Acute inflammation is a protective response of the body’s immune system to danger signals, including infections and damaged cells, to eliminate infection and repair damaged tissues. Inflammation leads to increased blood flow and permeability of blood vessels so that immune cells can access the site of infection or damage. Following tissue repair and elimination of the danger signal, it is vital that the initial inflammatory and reparative response be switched off. This is usually a result of the accumulated inflammatory cells undergoing cell death by apoptosis and their uptake by macrophages via efferocytosis, a process which induces an anti-inflammatory response, terminating the inflammation. A failure of this off switch results in ongoing chronic inflammation, which is seen in many disorders including heart failure.
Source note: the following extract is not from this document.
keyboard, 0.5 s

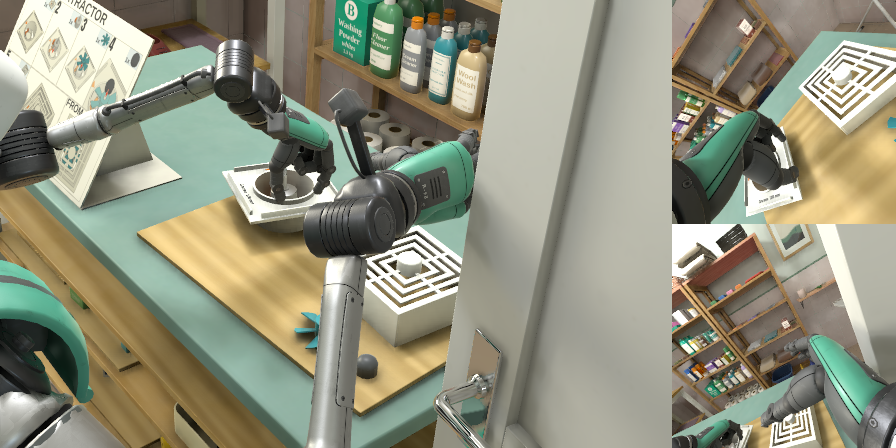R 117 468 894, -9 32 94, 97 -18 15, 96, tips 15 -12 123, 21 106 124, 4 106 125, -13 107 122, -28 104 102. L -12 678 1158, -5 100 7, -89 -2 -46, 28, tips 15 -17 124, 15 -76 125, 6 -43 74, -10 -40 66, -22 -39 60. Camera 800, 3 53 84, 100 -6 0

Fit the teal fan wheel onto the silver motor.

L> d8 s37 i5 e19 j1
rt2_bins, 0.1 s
One of the factors predisposing people to heart failure is older age. It is widely recognized that ageing is associated with an increase in low grade background inflammation, which, in turn, appears to result from a failure of efferocytosis of apoptotic cells. The effect of chronic inflammation in the heart is an increase in cell death of cardiomyocytes (heart muscle cells) and increased fibrogenesis (the laying down of scar tissue). The result is reduced heart function due to the weakening and stiffening of the heart muscle.
The rationale for using cannabidiol to treat patients with inflammatory heart conditions is based on extensive pre-clinical investigations by Cardiol and others in models of cardiovascular inflammation which have demonstrated that cannabidiol has significant anti-inflammatory and anti-fibrotic activity, as well as anti-ischemic, and anti-arrhythmic action, and that it improves myocardial function in models of heart failure. In pre-clinical models of cardiac injury, cannabidiol was shown to be cardio-protective by reducing cardiac hypertrophy, fibrosis, and the production of certain re-modelling markers, such as cardiac B-type Natriuretic Peptide (BNP), which is typically elevated in patients with heart failure. These data were accepted for presentation at the American College of Cardiology’s 69th Annual Scientific Session held virtually on March 28 – 30, 2020.